Evicted Arkansas sharecropper who was active in the Southern Tenant Farmers’ Union, now building his new home in Hill House, Mississippi. (Heritage Art / Heritage Images / Getty Images)
As the United Auto Workers (UAW) set their sights again on organizing factory workers in the Deep South, they do so keenly aware of the difficulties campaigning in a center of union-busting reaction. In 2019, bosses at a Chattanooga Volkswagen plant led a vicious anti-union campaign, abetted by Donald Trump’s National Labor Relations Board, that defeated an earlier UAW campaign there. When Amazon warehouse workers in Bessemer, Alabama, waged an audacious effort to unionize in 2021, against one of the largest corporations on Earth, they likewise faltered in the face of widespread interference and intimidation.
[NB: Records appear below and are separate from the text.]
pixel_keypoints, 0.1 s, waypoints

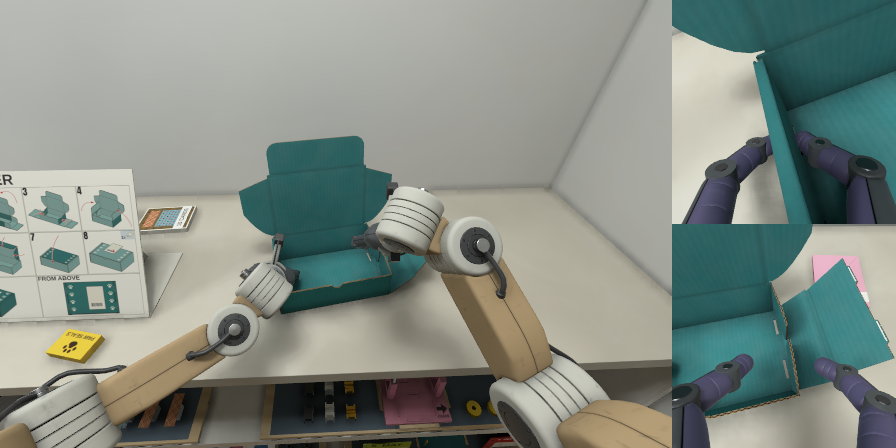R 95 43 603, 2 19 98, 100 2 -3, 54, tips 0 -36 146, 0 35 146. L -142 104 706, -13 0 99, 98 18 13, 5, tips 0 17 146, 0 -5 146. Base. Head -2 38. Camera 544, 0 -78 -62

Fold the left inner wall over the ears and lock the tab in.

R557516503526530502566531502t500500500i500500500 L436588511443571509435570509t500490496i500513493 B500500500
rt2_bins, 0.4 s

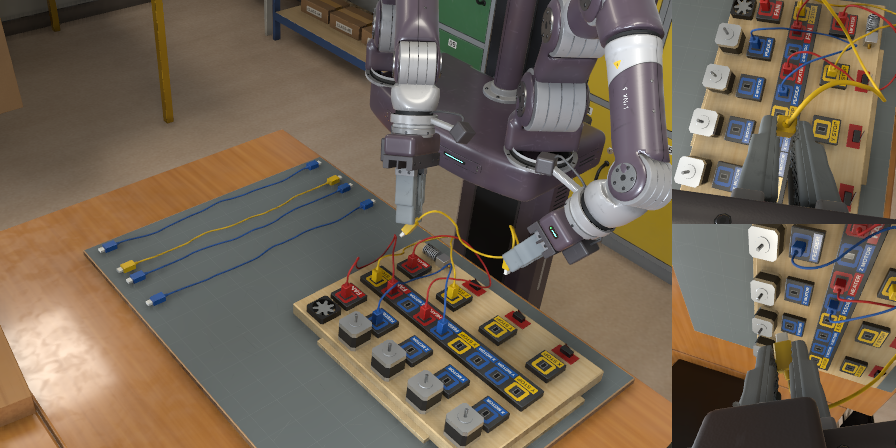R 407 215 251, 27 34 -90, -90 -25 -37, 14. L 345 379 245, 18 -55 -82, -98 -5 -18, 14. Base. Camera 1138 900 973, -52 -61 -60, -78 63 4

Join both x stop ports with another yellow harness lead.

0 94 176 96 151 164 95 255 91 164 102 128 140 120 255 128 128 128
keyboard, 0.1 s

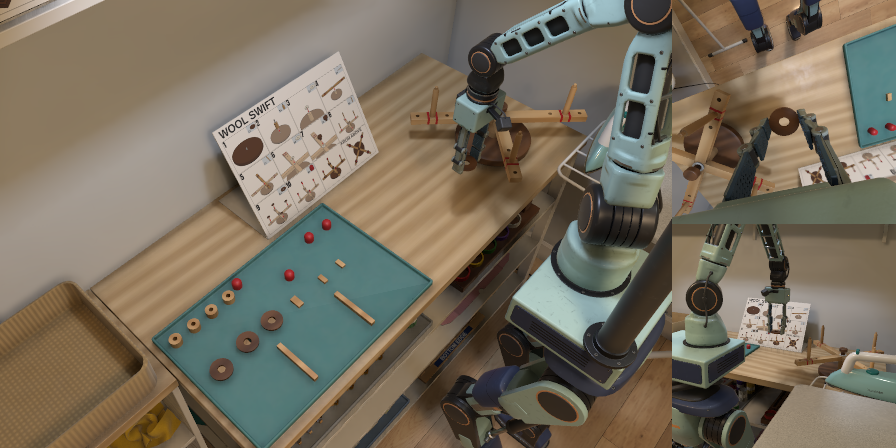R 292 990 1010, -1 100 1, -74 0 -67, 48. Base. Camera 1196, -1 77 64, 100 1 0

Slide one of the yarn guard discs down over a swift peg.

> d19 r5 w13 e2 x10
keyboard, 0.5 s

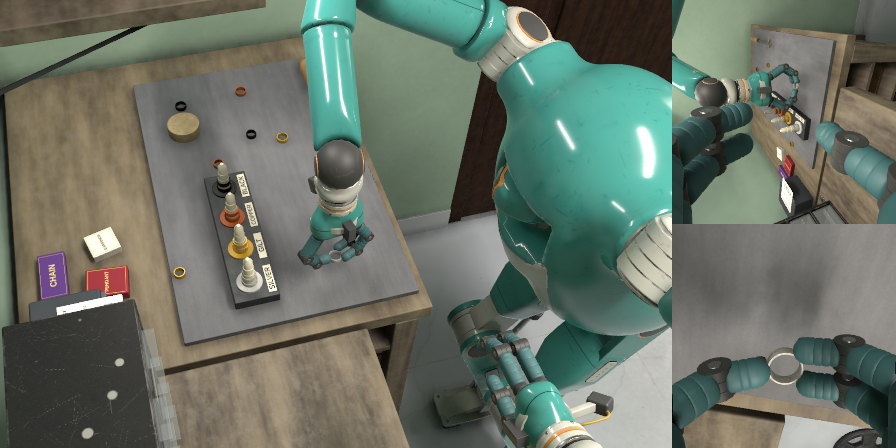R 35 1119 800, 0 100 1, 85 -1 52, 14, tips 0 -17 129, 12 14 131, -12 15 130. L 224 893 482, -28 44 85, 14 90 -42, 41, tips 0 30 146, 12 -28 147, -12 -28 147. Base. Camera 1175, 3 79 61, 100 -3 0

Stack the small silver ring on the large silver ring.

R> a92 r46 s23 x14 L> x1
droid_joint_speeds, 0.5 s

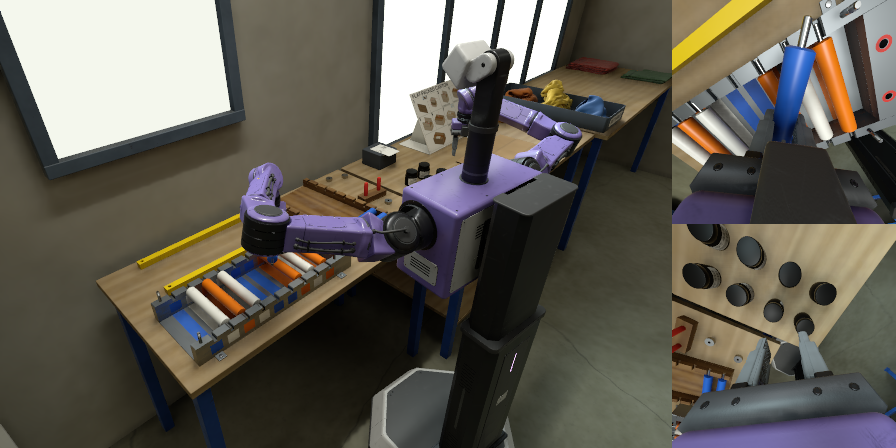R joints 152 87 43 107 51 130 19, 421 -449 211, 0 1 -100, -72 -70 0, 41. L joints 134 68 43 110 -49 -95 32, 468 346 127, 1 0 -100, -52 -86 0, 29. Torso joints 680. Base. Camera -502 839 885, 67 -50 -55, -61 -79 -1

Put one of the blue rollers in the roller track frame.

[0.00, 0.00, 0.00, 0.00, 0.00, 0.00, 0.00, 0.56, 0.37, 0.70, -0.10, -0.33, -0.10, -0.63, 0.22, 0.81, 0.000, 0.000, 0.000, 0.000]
At the same time, those warehouse workers inspired many by framing their struggle as a fight for black freedom and for the working class as a whole. The UAW’s latest campaign in the South is backed by a greater momentum after their victory against the Big Three automakers, and a renewed commitment to “justice across the globe,” as the union said when calling for a permanent cease-fire in Gaza.
These efforts tap into a long history of radical struggle in the South, including the Alabama Communist Party (CP)’s fights throughout the 1930s to organize sharecroppers, mine and mill workers, and unemployed people in a fight against a brutal regime of capitalist rule and racist repression.